By the way, here I talked about how inadequate (and even a little cowardly) I found The Outcast regarding the representation of the LBGTQI+ theme.
Frakes kind of felt the same way. He's gone on record stating he thought at the very least, the alien should have just stayed genderless, or identified as male.
I still have some sympathy though, as TNG wasn't really trying to be controversial, and that would have been controversial.
I do still hold that this episode isn't as "cowardly" as some say. For the time, it was still fairly brave, but you need to really think about it beyond just the surface details. It's still an LGBT story, and Riker is still accepting of that... the aliens, from what we can surmise from the episode, are biologically sexless. They quite literally don't have male or females anymore. We don't get any suggestion that some have different "parts", they're just... sexless/genderless.
Given that, yeah she ends up identifying as female, but at the end of the day she's not a biological female, and Riker is ok with that. That fact shouldn't be ignored. Riker, without even a hesitation, was perfectly ok with being in a relationship with what is tantamount to a trans woman.

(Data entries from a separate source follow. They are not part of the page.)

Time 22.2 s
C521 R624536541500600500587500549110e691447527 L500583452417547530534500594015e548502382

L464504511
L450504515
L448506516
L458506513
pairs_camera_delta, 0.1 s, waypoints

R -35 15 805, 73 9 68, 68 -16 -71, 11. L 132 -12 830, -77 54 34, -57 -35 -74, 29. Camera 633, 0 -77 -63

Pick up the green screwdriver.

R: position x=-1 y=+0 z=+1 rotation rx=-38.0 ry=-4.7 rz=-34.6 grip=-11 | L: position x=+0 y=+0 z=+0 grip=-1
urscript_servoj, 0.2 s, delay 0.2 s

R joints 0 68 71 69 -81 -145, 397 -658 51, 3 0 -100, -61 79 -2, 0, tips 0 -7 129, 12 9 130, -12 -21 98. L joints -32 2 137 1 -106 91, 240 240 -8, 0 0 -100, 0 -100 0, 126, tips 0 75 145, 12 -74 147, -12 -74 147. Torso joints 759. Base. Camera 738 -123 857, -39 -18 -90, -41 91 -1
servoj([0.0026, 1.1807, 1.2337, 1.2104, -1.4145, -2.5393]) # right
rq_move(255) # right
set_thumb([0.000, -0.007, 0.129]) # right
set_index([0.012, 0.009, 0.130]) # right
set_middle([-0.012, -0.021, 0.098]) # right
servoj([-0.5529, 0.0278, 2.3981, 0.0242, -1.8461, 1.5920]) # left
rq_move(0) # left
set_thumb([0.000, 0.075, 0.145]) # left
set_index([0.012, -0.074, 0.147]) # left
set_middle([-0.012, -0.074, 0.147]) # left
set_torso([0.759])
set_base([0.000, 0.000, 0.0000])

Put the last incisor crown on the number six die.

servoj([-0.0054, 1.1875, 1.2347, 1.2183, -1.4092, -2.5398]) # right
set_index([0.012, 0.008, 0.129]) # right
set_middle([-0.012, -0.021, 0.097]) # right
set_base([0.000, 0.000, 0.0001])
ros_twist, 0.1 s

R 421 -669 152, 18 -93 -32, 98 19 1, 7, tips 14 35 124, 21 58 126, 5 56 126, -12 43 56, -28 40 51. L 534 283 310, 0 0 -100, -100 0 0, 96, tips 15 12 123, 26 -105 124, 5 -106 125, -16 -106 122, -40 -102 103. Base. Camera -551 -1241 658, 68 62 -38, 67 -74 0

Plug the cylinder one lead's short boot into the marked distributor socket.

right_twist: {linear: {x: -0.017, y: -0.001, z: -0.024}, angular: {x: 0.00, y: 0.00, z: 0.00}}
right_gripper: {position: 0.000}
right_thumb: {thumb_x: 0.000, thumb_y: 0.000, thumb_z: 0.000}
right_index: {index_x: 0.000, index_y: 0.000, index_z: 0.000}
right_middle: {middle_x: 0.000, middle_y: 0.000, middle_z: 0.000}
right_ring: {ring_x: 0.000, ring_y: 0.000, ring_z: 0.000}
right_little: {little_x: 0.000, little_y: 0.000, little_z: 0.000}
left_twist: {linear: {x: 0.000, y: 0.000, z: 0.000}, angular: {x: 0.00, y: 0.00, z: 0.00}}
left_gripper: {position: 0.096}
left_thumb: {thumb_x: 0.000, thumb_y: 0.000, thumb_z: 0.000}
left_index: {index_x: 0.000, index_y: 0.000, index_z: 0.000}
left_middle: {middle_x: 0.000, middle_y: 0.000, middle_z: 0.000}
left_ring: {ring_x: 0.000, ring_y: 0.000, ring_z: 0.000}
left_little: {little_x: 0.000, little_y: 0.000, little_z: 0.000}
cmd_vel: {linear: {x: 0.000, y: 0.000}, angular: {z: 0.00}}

Especially for the time it was produced, The Outcast was a fairly brave representation. It might not appear quite as much as today, but it was a vastly different time and cultural climate. But this was 1992... a man being perfectly ok with having a relationship with a trans woman, on TV(!) was almost unheard of.
("The Outcast" gets alot of talk... i've always been more concerned about TNG "First Contact", when Riker gets raped... nobody ever really talks about that...my personal biggest "What the actual fuck" moment in all of Star Trek.)